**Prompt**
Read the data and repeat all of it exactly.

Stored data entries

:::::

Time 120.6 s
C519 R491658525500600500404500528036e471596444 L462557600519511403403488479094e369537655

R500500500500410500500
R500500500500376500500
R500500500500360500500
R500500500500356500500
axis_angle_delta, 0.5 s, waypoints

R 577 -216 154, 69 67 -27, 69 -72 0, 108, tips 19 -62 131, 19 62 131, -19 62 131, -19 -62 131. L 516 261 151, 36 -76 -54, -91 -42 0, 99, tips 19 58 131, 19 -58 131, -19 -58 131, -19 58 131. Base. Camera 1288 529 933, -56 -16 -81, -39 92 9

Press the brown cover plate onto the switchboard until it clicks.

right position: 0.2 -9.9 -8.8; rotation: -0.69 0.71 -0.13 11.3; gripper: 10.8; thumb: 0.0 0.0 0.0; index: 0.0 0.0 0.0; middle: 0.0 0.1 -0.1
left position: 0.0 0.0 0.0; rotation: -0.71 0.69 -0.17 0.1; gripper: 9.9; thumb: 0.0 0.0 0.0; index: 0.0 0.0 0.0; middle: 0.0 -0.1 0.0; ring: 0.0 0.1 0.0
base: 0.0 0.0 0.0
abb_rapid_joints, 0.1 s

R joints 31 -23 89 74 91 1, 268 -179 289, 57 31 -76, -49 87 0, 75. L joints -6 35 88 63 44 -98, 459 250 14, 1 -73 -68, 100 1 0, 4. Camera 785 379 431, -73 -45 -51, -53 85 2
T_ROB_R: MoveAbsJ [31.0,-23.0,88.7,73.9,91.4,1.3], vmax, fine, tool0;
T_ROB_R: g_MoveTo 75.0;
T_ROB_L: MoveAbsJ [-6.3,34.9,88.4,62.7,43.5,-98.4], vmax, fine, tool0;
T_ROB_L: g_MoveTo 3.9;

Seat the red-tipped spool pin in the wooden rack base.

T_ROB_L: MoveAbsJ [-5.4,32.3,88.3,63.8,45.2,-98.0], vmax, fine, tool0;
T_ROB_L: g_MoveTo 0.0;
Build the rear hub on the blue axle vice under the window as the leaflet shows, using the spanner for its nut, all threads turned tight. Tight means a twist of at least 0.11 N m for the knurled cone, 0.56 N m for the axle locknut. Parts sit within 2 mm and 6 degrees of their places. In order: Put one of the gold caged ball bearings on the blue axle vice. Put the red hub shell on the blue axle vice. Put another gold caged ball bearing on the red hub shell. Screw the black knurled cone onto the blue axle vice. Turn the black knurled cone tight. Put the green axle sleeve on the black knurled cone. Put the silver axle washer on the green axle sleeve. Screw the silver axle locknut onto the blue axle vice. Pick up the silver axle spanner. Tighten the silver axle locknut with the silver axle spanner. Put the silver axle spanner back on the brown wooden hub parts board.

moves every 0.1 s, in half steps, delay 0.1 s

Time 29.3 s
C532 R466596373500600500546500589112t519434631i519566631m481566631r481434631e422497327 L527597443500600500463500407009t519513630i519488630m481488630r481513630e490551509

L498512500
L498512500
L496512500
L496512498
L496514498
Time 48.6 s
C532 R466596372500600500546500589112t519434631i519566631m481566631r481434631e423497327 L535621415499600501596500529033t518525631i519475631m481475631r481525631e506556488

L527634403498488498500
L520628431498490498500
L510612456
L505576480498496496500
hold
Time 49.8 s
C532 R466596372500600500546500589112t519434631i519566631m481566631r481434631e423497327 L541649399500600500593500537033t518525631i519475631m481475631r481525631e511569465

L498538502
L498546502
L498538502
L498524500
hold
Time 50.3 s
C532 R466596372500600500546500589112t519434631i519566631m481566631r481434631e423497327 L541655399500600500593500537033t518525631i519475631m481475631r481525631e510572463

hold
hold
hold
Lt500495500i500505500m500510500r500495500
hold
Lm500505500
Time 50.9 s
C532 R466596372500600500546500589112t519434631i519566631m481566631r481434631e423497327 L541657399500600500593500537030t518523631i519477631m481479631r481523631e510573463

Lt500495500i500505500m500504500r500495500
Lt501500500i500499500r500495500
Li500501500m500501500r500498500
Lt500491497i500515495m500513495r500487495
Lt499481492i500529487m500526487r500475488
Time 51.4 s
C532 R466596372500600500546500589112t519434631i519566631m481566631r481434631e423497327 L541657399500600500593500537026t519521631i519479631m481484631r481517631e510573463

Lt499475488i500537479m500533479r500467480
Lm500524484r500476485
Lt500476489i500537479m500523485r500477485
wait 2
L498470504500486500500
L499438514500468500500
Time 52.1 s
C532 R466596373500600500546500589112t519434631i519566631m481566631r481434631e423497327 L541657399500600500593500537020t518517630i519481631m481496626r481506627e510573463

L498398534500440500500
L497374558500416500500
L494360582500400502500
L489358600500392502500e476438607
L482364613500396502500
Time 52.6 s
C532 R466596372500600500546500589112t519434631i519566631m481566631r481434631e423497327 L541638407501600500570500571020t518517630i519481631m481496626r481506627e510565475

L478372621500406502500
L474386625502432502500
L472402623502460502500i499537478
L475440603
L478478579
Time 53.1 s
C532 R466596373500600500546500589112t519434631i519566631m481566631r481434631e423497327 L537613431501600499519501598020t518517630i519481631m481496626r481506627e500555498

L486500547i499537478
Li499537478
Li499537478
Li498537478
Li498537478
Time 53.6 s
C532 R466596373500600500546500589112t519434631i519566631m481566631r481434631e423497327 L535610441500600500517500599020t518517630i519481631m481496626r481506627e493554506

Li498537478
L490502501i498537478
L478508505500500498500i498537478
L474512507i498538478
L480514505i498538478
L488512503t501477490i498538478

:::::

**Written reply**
Time 120.6 s
C519 R491658525500600500404500528036e471596444 L462557600519511403403488479094e369537655

R500500500500410500500
R500500500500376500500
R500500500500360500500
R500500500500356500500
axis_angle_delta, 0.5 s, waypoints

R 577 -216 154, 69 67 -27, 69 -72 0, 108, tips 19 -62 131, 19 62 131, -19 62 131, -19 -62 131. L 516 261 151, 36 -76 -54, -91 -42 0, 99, tips 19 58 131, 19 -58 131, -19 -58 131, -19 58 131. Base. Camera 1288 529 933, -56 -16 -81, -39 92 9

Press the brown cover plate onto the switchboard until it clicks.

right position: 0.2 -9.9 -8.8; rotation: -0.69 0.71 -0.13 11.3; gripper: 10.8; thumb: 0.0 0.0 0.0; index: 0.0 0.0 0.0; middle: 0.0 0.1 -0.1
left position: 0.0 0.0 0.0; rotation: -0.71 0.69 -0.17 0.1; gripper: 9.9; thumb: 0.0 0.0 0.0; index: 0.0 0.0 0.0; middle: 0.0 -0.1 0.0; ring: 0.0 0.1 0.0
base: 0.0 0.0 0.0
abb_rapid_joints, 0.1 s

R joints 31 -23 89 74 91 1, 268 -179 289, 57 31 -76, -49 87 0, 75. L joints -6 35 88 63 44 -98, 459 250 14, 1 -73 -68, 100 1 0, 4. Camera 785 379 431, -73 -45 -51, -53 85 2
T_ROB_R: MoveAbsJ [31.0,-23.0,88.7,73.9,91.4,1.3], vmax, fine, tool0;
T_ROB_R: g_MoveTo 75.0;
T_ROB_L: MoveAbsJ [-6.3,34.9,88.4,62.7,43.5,-98.4], vmax, fine, tool0;
T_ROB_L: g_MoveTo 3.9;

Seat the red-tipped spool pin in the wooden rack base.

T_ROB_L: MoveAbsJ [-5.4,32.3,88.3,63.8,45.2,-98.0], vmax, fine, tool0;
T_ROB_L: g_MoveTo 0.0;
Build the rear hub on the blue axle vice under the window as the leaflet shows, using the spanner for its nut, all threads turned tight. Tight means a twist of at least 0.11 N m for the knurled cone, 0.56 N m for the axle locknut. Parts sit within 2 mm and 6 degrees of their places. In order: Put one of the gold caged ball bearings on the blue axle vice. Put the red hub shell on the blue axle vice. Put another gold caged ball bearing on the red hub shell. Screw the black knurled cone onto the blue axle vice. Turn the black knurled cone tight. Put the green axle sleeve on the black knurled cone. Put the silver axle washer on the green axle sleeve. Screw the silver axle locknut onto the blue axle vice. Pick up the silver axle spanner. Tighten the silver axle locknut with the silver axle spanner. Put the silver axle spanner back on the brown wooden hub parts board.

moves every 0.1 s, in half steps, delay 0.1 s

Time 29.3 s
C532 R466596373500600500546500589112t519434631i519566631m481566631r481434631e422497327 L527597443500600500463500407009t519513630i519488630m481488630r481513630e490551509

L498512500
L498512500
L496512500
L496512498
L496514498
Time 48.6 s
C532 R466596372500600500546500589112t519434631i519566631m481566631r481434631e423497327 L535621415499600501596500529033t518525631i519475631m481475631r481525631e506556488

L527634403498488498500
L520628431498490498500
L510612456
L505576480498496496500
hold
Time 49.8 s
C532 R466596372500600500546500589112t519434631i519566631m481566631r481434631e423497327 L541649399500600500593500537033t518525631i519475631m481475631r481525631e511569465

L498538502
L498546502
L498538502
L498524500
hold
Time 50.3 s
C532 R466596372500600500546500589112t519434631i519566631m481566631r481434631e423497327 L541655399500600500593500537033t518525631i519475631m481475631r481525631e510572463

hold
hold
hold
Lt500495500i500505500m500510500r500495500
hold
Lm500505500
Time 50.9 s
C532 R466596372500600500546500589112t519434631i519566631m481566631r481434631e423497327 L541657399500600500593500537030t518523631i519477631m481479631r481523631e510573463

Lt500495500i500505500m500504500r500495500
Lt501500500i500499500r500495500
Li500501500m500501500r500498500
Lt500491497i500515495m500513495r500487495
Lt499481492i500529487m500526487r500475488
Time 51.4 s
C532 R466596372500600500546500589112t519434631i519566631m481566631r481434631e423497327 L541657399500600500593500537026t519521631i519479631m481484631r481517631e510573463

Lt499475488i500537479m500533479r500467480
Lm500524484r500476485
Lt500476489i500537479m500523485r500477485
wait 2
L498470504500486500500
L499438514500468500500
Time 52.1 s
C532 R466596373500600500546500589112t519434631i519566631m481566631r481434631e423497327 L541657399500600500593500537020t518517630i519481631m481496626r481506627e510573463

L498398534500440500500
L497374558500416500500
L494360582500400502500
L489358600500392502500e476438607
L482364613500396502500
Time 52.6 s
C532 R466596372500600500546500589112t519434631i519566631m481566631r481434631e423497327 L541638407501600500570500571020t518517630i519481631m481496626r481506627e510565475

L478372621500406502500
L474386625502432502500
L472402623502460502500i499537478
L475440603
L478478579
Time 53.1 s
C532 R466596373500600500546500589112t519434631i519566631m481566631r481434631e423497327 L537613431501600499519501598020t518517630i519481631m481496626r481506627e500555498

L486500547i499537478
Li499537478
Li499537478
Li498537478
Li498537478
Time 53.6 s
C532 R466596373500600500546500589112t519434631i519566631m481566631r481434631e423497327 L535610441500600500517500599020t518517630i519481631m481496626r481506627e493554506

Li498537478
L490502501i498537478
L478508505500500498500i498537478
L474512507i498538478
L480514505i498538478
L488512503t501477490i498538478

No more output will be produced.